You may change the start and end attributes yourself. Both must be an integer, end may also be None, denoting the end of the document.

As long as you keep a reference to the Cursor, its positions are updated when the document changes. When text is inserted at the start position, the position remains the same. But when text is inserted at the end of a cursor, the end position moves along with the new text. E.g.:

d = Document('hi there, folks!')
c = Cursor(d, 8, 8)
with d:
    d[8:8] = 'new text'
c.start, c.end --> (8, 16)

You can also use a Cursor as key while editing a document:

c = Cursor(d, 8, 8)
with d:
    d[c] = 'new text'

You cannot alter the document via the Cursor.

start
end
document()[source]
text()[source]

Return the selected text, if any.

select(start, end=-1)[source]

Change start and end in one go.
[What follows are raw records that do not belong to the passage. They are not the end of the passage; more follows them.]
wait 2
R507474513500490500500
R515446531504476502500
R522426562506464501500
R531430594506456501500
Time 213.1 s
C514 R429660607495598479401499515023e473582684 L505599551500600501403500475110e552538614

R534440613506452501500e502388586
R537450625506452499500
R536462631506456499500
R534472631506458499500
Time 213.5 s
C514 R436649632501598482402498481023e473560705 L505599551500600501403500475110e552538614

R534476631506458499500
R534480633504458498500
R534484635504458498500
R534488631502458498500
End defaults to start.

select_all()[source]

Set start to 0 and end to None; selecting all text.

select_none()[source]

Set end to start.

has_selection()[source]

Return True if text is selected.

lstrip(chars=None)[source]

Move start to the right, if specified characters can be skipped.

By default whitespace is skipped, like Python’s lstrip() string method.
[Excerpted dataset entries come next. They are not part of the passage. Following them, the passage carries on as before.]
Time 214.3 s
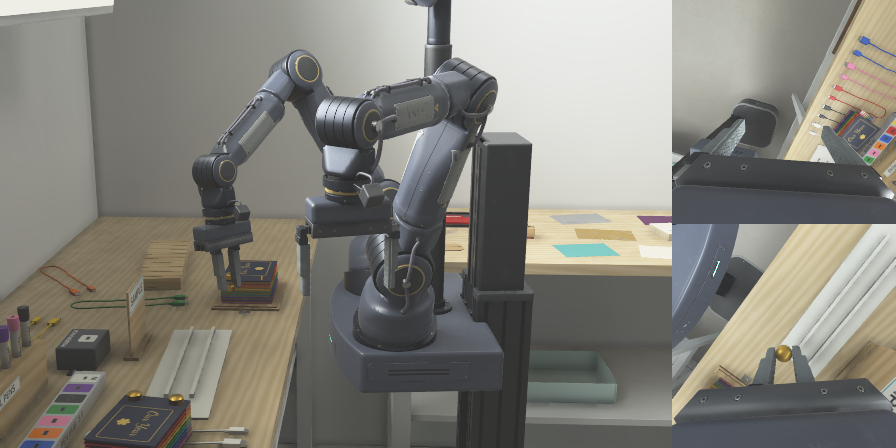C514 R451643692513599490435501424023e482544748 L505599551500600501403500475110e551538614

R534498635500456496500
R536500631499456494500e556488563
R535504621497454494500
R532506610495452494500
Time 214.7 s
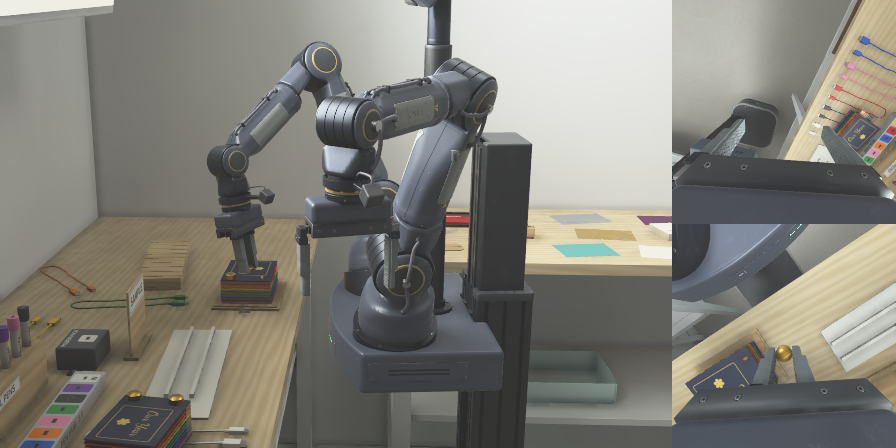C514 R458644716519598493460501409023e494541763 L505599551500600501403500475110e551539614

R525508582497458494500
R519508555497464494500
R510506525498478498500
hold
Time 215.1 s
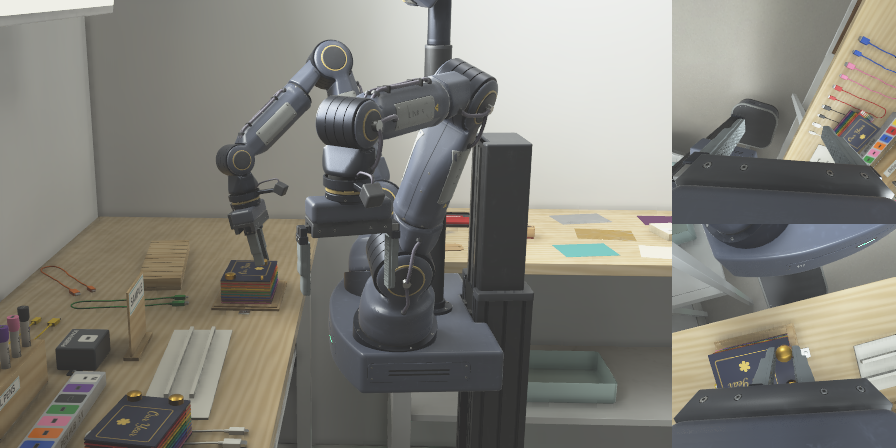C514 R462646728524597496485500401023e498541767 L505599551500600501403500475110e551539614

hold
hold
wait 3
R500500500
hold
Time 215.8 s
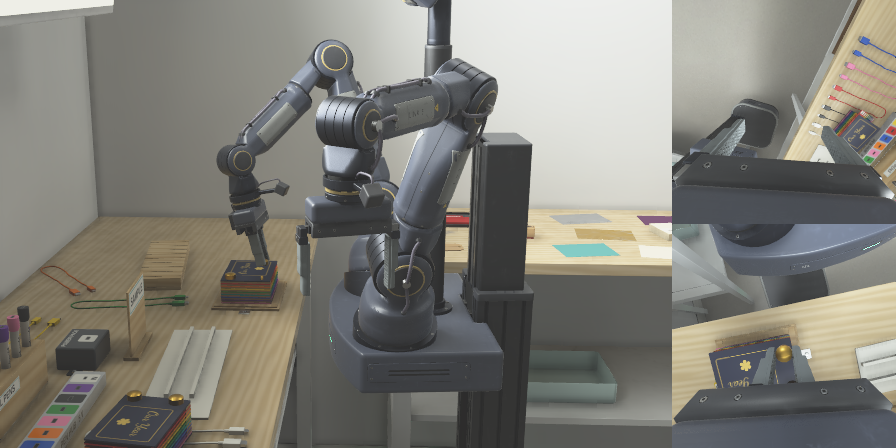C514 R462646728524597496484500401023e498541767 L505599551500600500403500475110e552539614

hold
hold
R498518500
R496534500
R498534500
rstrip(chars=None)[source]

Move end to the left, if specified characters can be skipped.

By default whitespace is skipped, like Python’s rstrip() string method.

strip(chars=None)[source]

Adjust start and end, like Python’s strip() method.

class Document(root_lexicon=None, text='', builder=None)[source]

Bases: parce.treedocument.TreeDocumentMixin, parce.document.Document

A Document that automatically keeps its contents tokenized.

You can specify your own TreeBuilder. By default, a BackgroundTreeBuilder is used.

find(name=None, *, filename=None, mimetype=None, contents=None)[source]

Find a root lexicon, either by language name, or by filename, mimetype and/or contents.

If you specify a name, tries to find the language with that name, ignoring the other arguments.

If you don’t specify a name, but instead one or more of the other (keyword) arguments, tries to find the language based on filename, mimetype or contents.

If a language is found, returns the root lexicon. If no language could be found, None is returned (which can also be used as root lexicon, resulting in an empty token tree).

Examples:

>>> import parce
>>> parce.find("xml")
Xml.root
>>> parce.find(contents='{"key": 123;}')
Json.root
>>> parce.find(filename="style.css")
Css.root

This function uses the registry module and by default it finds all bundled languages. See the module’s documentation to find out how to add your own languages to a registry.

root(root_lexicon, text)[source]

Return the root context of the tree structure of all tokens from text.

tokens(root_lexicon, text)[source]

Convenience function that yields all the tokens from the text.

events(root_lexicon, text)[source]

Convenience function that yields all the events from the text.

theme_by_name(name='default')[source]

Return a Theme from the default themes in the themes/ directory.

theme_from_file(filename)[source]

Return a Theme loaded from the specified CSS filename.

default_action = default_action

denotes a default action for unmatched text

default_target = default_target

denotes a default target when no text matches

skip = SkipAction()

A dynamic action that yields no tokens, thereby ignoring the matched text.